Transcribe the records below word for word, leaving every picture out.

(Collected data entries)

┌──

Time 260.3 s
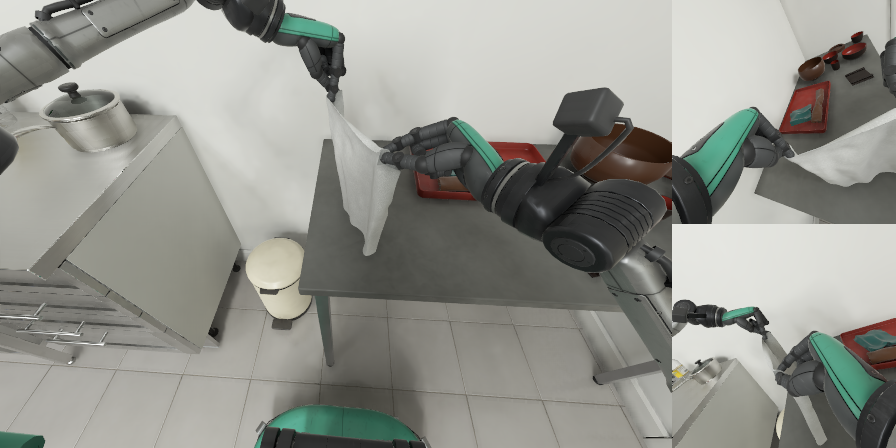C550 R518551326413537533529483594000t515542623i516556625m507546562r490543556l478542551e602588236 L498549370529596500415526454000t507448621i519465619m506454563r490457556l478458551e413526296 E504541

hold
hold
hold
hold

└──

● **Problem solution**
Time 260.3 s
C550 R518551326413537533529483594000t515542623i516556625m507546562r490543556l478542551e602588236 L498549370529596500415526454000t507448621i519465619m506454563r490457556l478458551e413526296 E504541

hold
hold
hold
hold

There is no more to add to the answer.